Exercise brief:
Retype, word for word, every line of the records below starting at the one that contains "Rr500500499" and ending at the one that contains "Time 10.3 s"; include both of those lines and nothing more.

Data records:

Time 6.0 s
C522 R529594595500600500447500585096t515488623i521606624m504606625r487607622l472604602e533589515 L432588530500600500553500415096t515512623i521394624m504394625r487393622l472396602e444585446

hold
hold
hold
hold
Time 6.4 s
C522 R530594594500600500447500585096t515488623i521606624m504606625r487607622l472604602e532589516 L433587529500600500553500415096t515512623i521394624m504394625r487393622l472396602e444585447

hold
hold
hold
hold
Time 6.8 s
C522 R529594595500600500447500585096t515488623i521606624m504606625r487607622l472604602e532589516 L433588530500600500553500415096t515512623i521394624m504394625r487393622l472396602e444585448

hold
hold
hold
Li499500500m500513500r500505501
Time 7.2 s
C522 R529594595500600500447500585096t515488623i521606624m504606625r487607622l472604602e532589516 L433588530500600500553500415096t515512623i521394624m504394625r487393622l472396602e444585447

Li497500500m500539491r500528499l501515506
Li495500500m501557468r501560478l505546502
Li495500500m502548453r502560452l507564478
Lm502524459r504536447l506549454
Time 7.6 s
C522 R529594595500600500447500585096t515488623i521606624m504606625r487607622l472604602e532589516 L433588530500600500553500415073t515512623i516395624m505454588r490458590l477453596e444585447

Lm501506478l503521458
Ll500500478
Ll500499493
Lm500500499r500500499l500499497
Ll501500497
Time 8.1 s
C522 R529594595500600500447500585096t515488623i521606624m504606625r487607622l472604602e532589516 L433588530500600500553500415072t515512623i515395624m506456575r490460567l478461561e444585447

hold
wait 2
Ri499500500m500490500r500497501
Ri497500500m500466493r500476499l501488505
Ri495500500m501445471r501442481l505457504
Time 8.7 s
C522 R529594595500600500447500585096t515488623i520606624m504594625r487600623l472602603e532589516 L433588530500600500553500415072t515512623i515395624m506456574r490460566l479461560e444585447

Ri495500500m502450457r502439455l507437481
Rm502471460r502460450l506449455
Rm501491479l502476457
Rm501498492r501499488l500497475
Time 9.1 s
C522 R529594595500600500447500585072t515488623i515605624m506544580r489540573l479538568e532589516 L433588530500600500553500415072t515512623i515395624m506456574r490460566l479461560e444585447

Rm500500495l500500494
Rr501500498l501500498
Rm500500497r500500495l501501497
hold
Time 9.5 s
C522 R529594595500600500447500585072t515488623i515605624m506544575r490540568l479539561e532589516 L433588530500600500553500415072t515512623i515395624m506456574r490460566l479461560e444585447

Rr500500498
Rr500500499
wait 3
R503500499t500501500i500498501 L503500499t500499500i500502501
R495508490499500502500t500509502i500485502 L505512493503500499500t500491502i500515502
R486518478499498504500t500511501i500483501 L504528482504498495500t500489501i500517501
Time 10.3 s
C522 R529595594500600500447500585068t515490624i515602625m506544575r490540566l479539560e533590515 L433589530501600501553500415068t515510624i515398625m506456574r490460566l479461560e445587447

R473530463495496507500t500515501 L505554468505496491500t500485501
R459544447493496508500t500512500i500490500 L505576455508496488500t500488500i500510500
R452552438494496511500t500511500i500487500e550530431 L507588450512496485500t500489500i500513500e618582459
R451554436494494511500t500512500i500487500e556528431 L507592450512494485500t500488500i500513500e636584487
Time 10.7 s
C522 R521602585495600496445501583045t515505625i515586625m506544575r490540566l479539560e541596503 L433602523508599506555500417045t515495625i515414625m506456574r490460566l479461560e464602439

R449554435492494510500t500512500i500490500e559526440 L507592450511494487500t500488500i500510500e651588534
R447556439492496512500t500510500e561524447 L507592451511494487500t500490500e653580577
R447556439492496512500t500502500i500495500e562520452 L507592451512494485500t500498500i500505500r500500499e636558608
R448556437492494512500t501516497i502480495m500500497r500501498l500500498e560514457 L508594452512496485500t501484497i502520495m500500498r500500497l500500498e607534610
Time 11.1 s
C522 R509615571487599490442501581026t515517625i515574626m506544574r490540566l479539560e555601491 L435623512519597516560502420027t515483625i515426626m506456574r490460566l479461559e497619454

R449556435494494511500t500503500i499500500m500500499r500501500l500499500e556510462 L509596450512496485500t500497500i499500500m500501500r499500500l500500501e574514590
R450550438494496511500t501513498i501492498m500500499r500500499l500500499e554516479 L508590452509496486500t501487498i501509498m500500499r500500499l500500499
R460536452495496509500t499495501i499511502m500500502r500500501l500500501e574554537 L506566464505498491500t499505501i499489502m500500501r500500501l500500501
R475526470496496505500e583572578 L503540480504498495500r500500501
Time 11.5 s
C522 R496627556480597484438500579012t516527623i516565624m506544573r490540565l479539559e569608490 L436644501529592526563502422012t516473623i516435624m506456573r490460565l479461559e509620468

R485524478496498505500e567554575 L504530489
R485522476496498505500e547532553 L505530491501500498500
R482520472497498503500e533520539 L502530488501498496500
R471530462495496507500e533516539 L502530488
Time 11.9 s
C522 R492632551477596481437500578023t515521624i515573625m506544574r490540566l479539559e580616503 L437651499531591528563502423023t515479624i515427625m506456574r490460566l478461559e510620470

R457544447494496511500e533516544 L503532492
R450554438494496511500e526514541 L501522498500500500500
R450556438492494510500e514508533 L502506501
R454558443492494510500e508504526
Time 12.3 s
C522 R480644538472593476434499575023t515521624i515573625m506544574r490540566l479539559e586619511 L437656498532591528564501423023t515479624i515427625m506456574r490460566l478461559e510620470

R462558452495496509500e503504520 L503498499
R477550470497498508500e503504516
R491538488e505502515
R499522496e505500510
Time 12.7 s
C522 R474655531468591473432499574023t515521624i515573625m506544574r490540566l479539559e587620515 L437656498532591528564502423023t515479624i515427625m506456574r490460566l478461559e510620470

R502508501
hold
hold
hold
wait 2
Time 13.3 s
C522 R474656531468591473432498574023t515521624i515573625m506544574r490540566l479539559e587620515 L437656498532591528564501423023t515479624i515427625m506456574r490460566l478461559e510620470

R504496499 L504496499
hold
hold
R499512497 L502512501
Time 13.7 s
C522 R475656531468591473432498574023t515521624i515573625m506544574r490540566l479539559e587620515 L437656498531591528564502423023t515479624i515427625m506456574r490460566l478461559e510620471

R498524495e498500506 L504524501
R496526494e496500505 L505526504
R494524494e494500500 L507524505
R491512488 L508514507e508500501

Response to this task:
Rr500500499
wait 3
R503500499t500501500i500498501 L503500499t500499500i500502501
R495508490499500502500t500509502i500485502 L505512493503500499500t500491502i500515502
R486518478499498504500t500511501i500483501 L504528482504498495500t500489501i500517501
Time 10.3 s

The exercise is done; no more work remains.